For a market worth over £6 billion in the UK, it’s time the industry fast tracked our understanding and clarity in programmatic advertising. Here the IPA’s Director of Media Affairs Nigel Gwilliam sets out the current state of play and next steps off the back of the ISBA PwC Programmatic Supply Chain Study.
In a recent podcast interview unpacking the ISBA PwC study, one of the report co-authors Sam Tomlinson of PwC, had some sage advice for advertisers:
If I was a brand, for something this complicated, I would want the very best team working on my account and I would be prepared to pay accordingly.
Many agencies would rightly argue that is true of all advertising but let’s focus on the subject at hand, programmatic advertising.
Put simply programmatic advertising is the automated buying and selling of advertising inventory. Primarily internet-based media inventory – on websites and mobile apps, but increasingly TV and even Out of Home.
When done well, for example using lots of data to help deliver against key insights, it can be incredibly effective. This is well demonstrated by UM in the IPA Effectiveness Award Winning Campaign for The Economist and Mediacom’s Campaign Tech Award winning campaign “Winter is Coming” for British Gas.
With ever more powerful ad tech having access to ever larger plumes of data, the opportunity is growing. Hence UK programmatic digital display spend will grow from around £6 billion in 2019 to around £8 billion in 2021. And the figures for the US are nearly tenfold (source: eMarketer).
This study’s focus was the programmatic supply chain for open web display advertising – meaning it didn’t cover online advertising in walled gardens like Facebook, or Google-dominated paid search. It still covered dozens of advertising businesses whose purpose is to add value but who also charge fees. This generated hundreds of individual supply chains and back to Sam’s point, it’s complicated.

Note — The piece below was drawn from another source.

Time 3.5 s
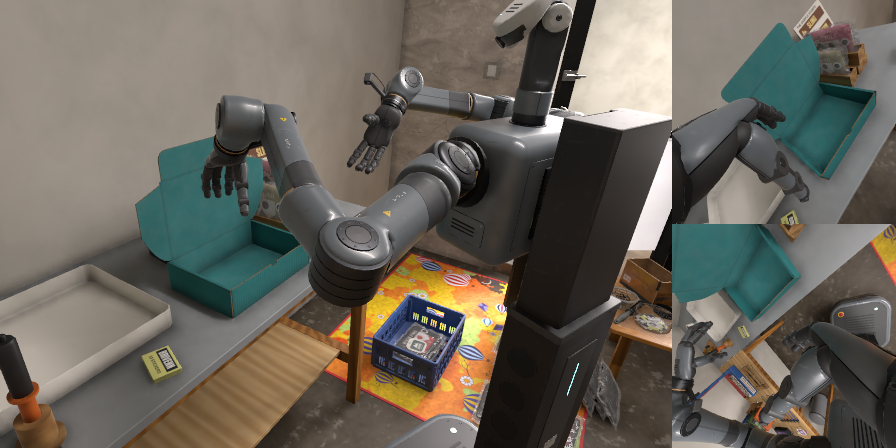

Even a world class auditor in the form of PwC struggled to unpick it. They successfully matched 31 million impressions served by study advertisers to study publishers. But another 236 million (88%) could not be mapped due to low data quality. And it took nine months to get the data from the tech vendors even after the participating advertisers, agencies and publishers were all ready and wanting to share their data. As Steve Chester, ISBA Media Director and study co-author said "because of the complex permissioning [i.e. contractual terms] between different suppliers’ themselves in the supply chain, not with agency or the publisher, it prevented ready and speedy access to the data".
What they found from the data they could use was, after agencies’ very reasonable 7% average fee, the multitude of businesses making up the complex tech intermediary supply chain took on average 42%, leaving just over half of spend (51%) reaching publishers.
Whilst some ad tech costs are inevitable, and there is no right answer for the percentage that publishers should receive, as Sam went on to say "intuitively that does feel low".
There was also the issue of an "unknown delta" between layers of technology - 15% of advertiser spend, around one-third of supply chain costs – could not be attributed.
Now there are a lot of reasons this may happen (counting discrepancies, forex variations, etc), and PwC themselves have said they don’t think anything nefarious is taking place. But it’s not a good look for the ad tech industry.
ISBA have rightly called for cross industry investigation to explain what this unknown delta is and why it happened, as well as collaboration to drive industry standardisation.
This is something the IPA not only welcomes but also feels we, and our agency members, can be instrumental in. We will be working closely with ISBA, and with the IAB and AOP, to drive contractual and data standardisation into the programmatic supply chain.
Standardisation is a simple concept but a huge task in practice.
We have to be smart to find solutions – on a pragmatic level this means expanding the remit and energising the natural home for facilitating web standards, JICWEBS (the Joint Industry Committee for Web Standards) – whose founding bodies are… ISBA, the IPA, IAB and AOP.
It also means being smart in the concurrent development of innovative solutions. For the last 12 months JICWEBS has operated a Distributed Ledger Technology (DLT) pilot to evaluate the benefits this technology may provide to transparency and efficiency in… the programmatic supply chain. The preliminary results are very positive and will be released soon,possibly by the end of the month. DLT should help by providing a faster, secure and cost effective way for ad tech suppliers to implement standards; and accountability and automation.